La alarma está para las 3:00 a.m., la partida es a las 5:00 a.m., pero los números y chips los entregan desde las 4:00 a.m. y además se realiza un nuevo pesaje.


Suministros para la carrera.


Ya a las 4:00 a.m. el ambiente contagia adrenalina, está frio pero no tanto como en ocasiones puede ser, no hay nieve en el tope de la montaña, será una carrera con buen clima dentro de los estándares de Western States. Estamos todos locos por salir a correr y nuestros familiares y amigos hasta con más animo que nosotros, nos despedimos y listos, fuera.


En el lobby del hotel, 4:46 a.m. Luima, Wendy, Davianty, María, Manuel, Humberto, los quiero de corazón.



 Vamos con la versión mala del evento.

Hay tantos factores que se combinan cuando vamos a un evento de esta magnitud donde además hay que hacer un viaje tan largo, que saber interpretar las diferentes sensaciones se hacen un poco difícil, por eso no supimos hasta el último momento qué nos pasaba.

Tan pronto llegamos a Squaw, fuimos a una charla para que los equipos supieran cómo llegar a los diferentes puntos y comportarse en esos lugares, de ahí fuimos a almorzar y luego vimos por primera vez la línea de salida. Después fuimos a descansar para luego ir a correr un poco y aflojar las piernas, ya que teníamos dos días viajando y ya el cuerpo necesitaba calentarse. Desde ese almuerzo algo comenzó a estar mal, nunca pude hacer bien la digestión, al punto que salí a correr y me detuve y fui a descansar de nuevo, dos horas más tarde salí a trotar y me fue mejor, pero no tanto. Comenzamos con las conjeturas, que me había caído mal el almuerzo. ¿Pero en serio, que pizza me caiga mal a mí?. Eso no está registrado en ningún archivo lógico ni posible, pizza nunca me puede caer mal a mí. También pensamos que la altura donde nos encontrábamos podía ser un factor, etc.

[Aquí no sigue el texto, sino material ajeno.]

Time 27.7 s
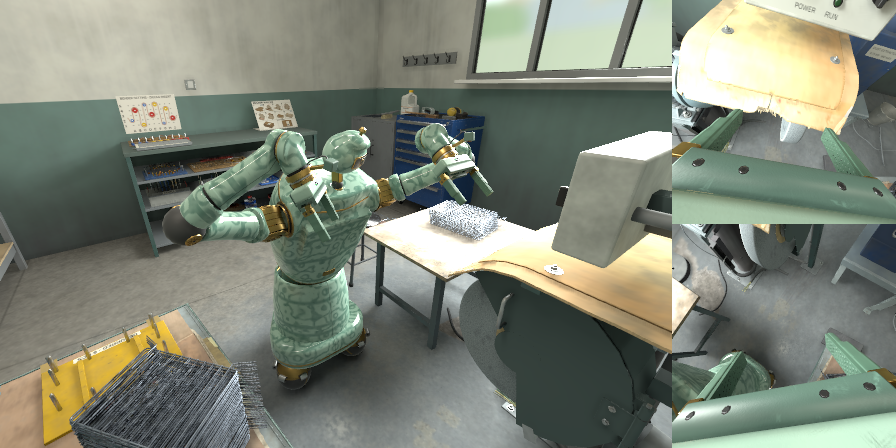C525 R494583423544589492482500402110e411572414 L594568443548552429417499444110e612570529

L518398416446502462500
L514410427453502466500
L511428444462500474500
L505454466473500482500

El viernes por la mañana al despertar, siento una molestia/dolor en el hombro derecho, esta fue empeorando durante el día, a todo el lado derecho, hombro, espalda y costado, al punto que de ese lado no podía acostarme. Entre las especulaciones, una era que hice algún esfuerzo cargando alguna maleta, pero mientras fuera un brazo y no las piernas, eso no era lo que me iba a detener. También tenía un pequeño dolor en la parte interna de la rodilla izquierda, este no era molesto para nada, pero un dolorcito al fin. Otra pequeña molestia era en la parte superior del pie izquierdo, esta se la achacaba a que tal vez me apreté mucho los tenis el día anterior, que tan solo corrí media hora, pero eran cosas en la que no quería pensar mucho. La molestia que si me tenía preocupado y no se la quería comunicar a nadie, era el tendón en la parte trasera de la rodilla derecha, tenía exactamente la misma sensación de cuando llegué con mi lesión en toda la rodilla en octubre, era al punto que no podía caminar correctamente y no sé cómo los demás no se daban cuenta.

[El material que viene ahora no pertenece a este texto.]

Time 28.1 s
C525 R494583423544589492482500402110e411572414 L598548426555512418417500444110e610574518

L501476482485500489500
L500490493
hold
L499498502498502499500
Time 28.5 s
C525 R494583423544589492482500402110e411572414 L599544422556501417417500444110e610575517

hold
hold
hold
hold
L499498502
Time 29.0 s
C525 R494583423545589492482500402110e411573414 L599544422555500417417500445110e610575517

Todas estas molestias entendí que tenía que comunicárselas a los demás, ya que éramos un equipo y esto no lo podía lograr yo solo sin ellos. Otro problema que tenía ese viernes era que no tenía apetito y comí solo porque tenía que hacerlo. Ya en la noche a la hora de cena me forcé a comer y los dolores del hombro y espalda estaban peor, tomé un analgésico, esperando amanecer mejor , pero creo no me hizo ningún efecto. A todo esto quería pensar que eran nervios como otras veces y que tan pronto arrancara a correr todo se arreglaría y era lo que me mantenía enfocado y haciendo todo como estaba planeado.

El equipo haciendo el plan de la carrera el día antes.
Estaba viendo el reloj ya desde las dos de la mañana, y no puedo decir que no dormí, dormí muy bien, claro, sin moverme , ya que del lado derecho no podía apoyarme, ya a las tres comenzamos con la rutina. Pararme de la cama, desayunar, todo el equipo se despertó y la pregunta obligatoria, ¿Cómo te sientes? Y yo que me prometí no mentirles, les decía todas las molestias que sentía, aunque tal vez se las minimizaba un poco. Unos masajes de calentamiento que me dio Davianty en la parte trasera de las piernas hicieron que estas se sintieran mejor y unos ejercicios que hice con el hombro también como que lo mejoraron algo, pero creo que todo era ya la adrenalina subiendo y el estar llegando la hora cero que me iban poniendo en estado de carrera. Fui a recoger mi número y chip, y tenían que pesarme de nuevo. Luego de pesarme debía volverme a poner las cosas que llevaba arriba, y debía colocar el chip en los tenis y el número en mi pantalón. Hacer estas simples tareas me dieron un trabajo inusual, me tomó un buen rato poder ponerle las chambras al pantalón y el chip al zapato y volverme a poner el sudador de las piernas fue todo un acto de equilibrio. Todo esto pensaba eran nervios o efectos del frio, ya que mis manos estaban torpes y un poco hinchadas. Seguía sin poder caminar muy bien por la molestia detrás de la rodilla derecha, pero ya estaba decidido que eso se me iba a quitar en la subida de los primeros cinco kilómetros donde todos íbamos a caminar hasta la cima.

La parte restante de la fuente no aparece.